Aebischer und Hickisch, bei ihren Chinko-Touren 2012 beide erst 25 Jahre alt, ließen sich nicht lange bitten. Nur war der Spaß nicht umsonst zu haben. Die zwei schrieben eine Liste, was das alles kosten würde: vier Ferngläser à 217,44 US-Dollar, 37 Kamerafallen zu je 240 Dollar, ein Team aus Trägern, Fährtenlesern, Jagdführern, für siebzig Tage machte das allein 14.002 Dollar, dann die Flüge, Transport in den Busch, Medikamente, Notebook, Satellitentelefon, Batterien und und und. Auf 51.836 Dollar und einen Cent kamen sie.

Das Klinkenputzen auf der Suche nach dem großen Sugar Daddy, dem freigiebigen Sponsor, verlief frustrierend. Internationale NGOs machen seit langem einen großen Bogen um den Chinko. „Viele staatliche Institutionen, aber auch NGOs fanden das Risiko sehr groß und wollten nicht die Verantwortung für eine solche Expedition übernehmen“, erzählt Aebischer.

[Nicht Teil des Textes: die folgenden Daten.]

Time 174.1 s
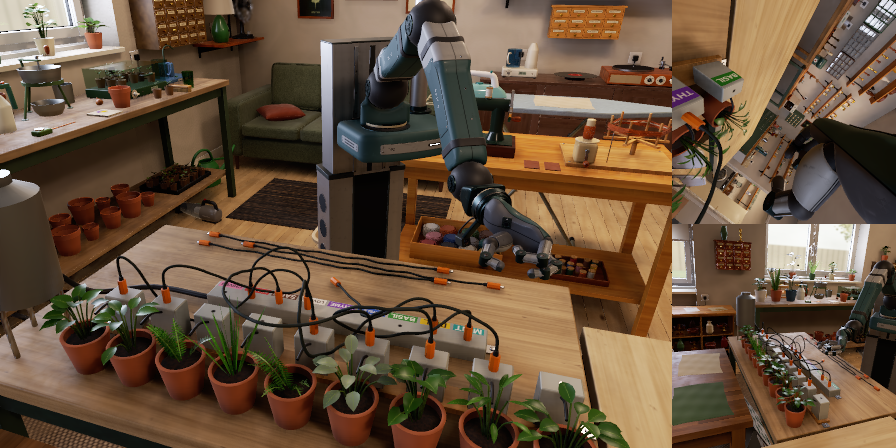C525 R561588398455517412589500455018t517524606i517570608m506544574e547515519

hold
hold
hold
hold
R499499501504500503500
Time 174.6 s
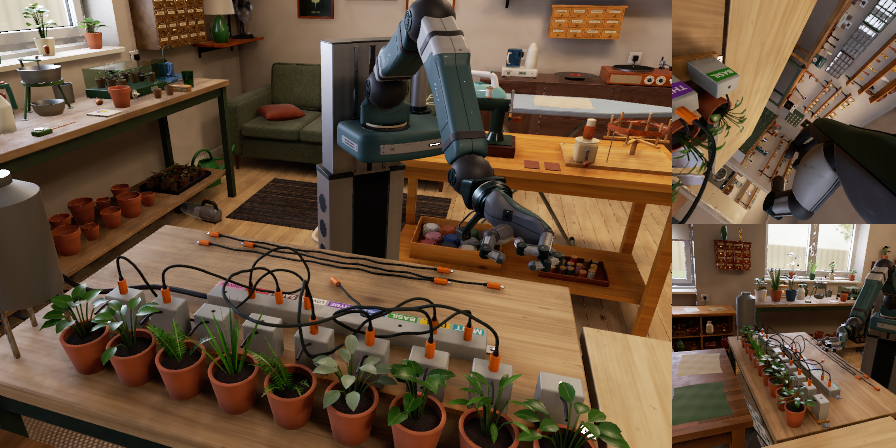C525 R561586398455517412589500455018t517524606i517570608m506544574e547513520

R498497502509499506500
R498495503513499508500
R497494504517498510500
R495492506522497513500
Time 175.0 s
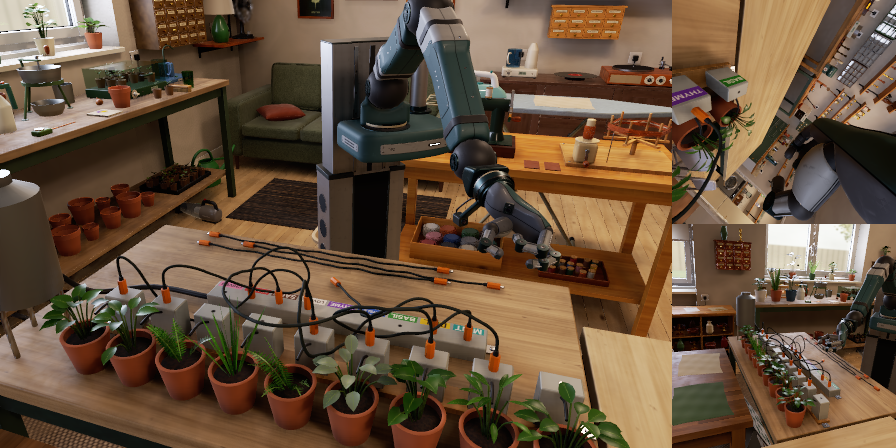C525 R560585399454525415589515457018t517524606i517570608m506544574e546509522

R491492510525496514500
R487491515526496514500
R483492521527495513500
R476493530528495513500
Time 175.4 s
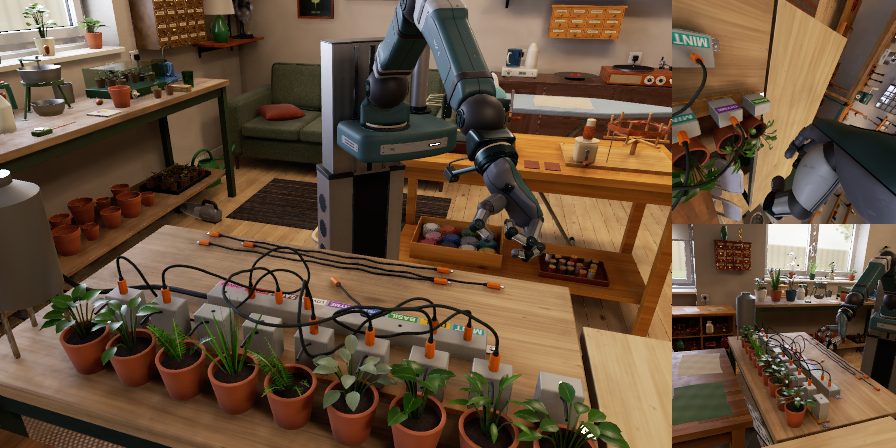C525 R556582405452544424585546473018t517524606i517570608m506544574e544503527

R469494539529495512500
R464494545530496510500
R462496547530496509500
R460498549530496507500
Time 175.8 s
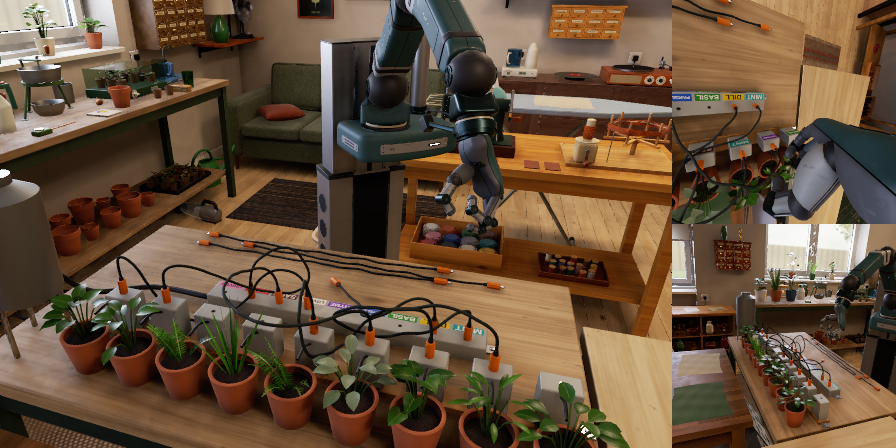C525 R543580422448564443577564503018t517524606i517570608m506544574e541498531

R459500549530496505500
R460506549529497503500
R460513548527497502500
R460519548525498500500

Alle winkten ab: vom WWF bis zu den Großkatzenschützern von Panthera. Zu gefährlich, zu aufwendig, und mit dem Mini-Etat sowieso nicht zu machen, hieß es.

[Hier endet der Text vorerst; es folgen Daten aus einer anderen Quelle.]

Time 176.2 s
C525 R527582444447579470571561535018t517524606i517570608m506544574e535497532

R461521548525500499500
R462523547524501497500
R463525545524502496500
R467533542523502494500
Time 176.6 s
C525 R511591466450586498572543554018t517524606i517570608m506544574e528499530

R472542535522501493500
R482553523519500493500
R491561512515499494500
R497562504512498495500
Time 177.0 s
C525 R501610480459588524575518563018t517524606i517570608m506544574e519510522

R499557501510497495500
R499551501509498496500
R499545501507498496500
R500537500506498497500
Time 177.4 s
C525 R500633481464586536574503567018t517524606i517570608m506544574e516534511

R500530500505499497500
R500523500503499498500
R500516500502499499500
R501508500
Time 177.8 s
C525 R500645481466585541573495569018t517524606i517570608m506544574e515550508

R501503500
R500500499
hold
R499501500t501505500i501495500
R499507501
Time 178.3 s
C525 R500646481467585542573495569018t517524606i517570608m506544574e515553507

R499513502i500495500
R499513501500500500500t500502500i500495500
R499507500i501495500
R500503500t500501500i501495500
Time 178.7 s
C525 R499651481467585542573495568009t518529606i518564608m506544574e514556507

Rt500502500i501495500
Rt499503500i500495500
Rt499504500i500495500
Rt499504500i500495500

Das Duo ließ sich nicht beirren, legte eigenes Geld auf den Tisch, sammelte bei Freunden, Familie und Firmen, kratzte 50.000 Euro zusammen. Später gelang es, noch 12.000 Euro bei der Basler Stiftung für biologische Forschung loszueisen. Ziel der Expedition war es, die im Chinko vorhandenen Großsäugetiere zu erfassen, ihre bevorzugten Habitate zu bestimmen und die Populationsgrößen abzuschätzen.

Als dann in Afrika die zoologischen Neuigkeiten von den Speicherkarten der Kamerafallen nur so herunterplumpsten wie Elefantenköttel, da wollten auch die Großkatzenschützer von Panthera in New York aufspringen, und in Washington schickte sich die National Geographic Society flugs an, ihren Mann für Afrika in Marsch zu setzen. Der mußte am Ende aber doch passen, als in der Zentralafrikanischen Republik der Bürgerkrieg ausbrach.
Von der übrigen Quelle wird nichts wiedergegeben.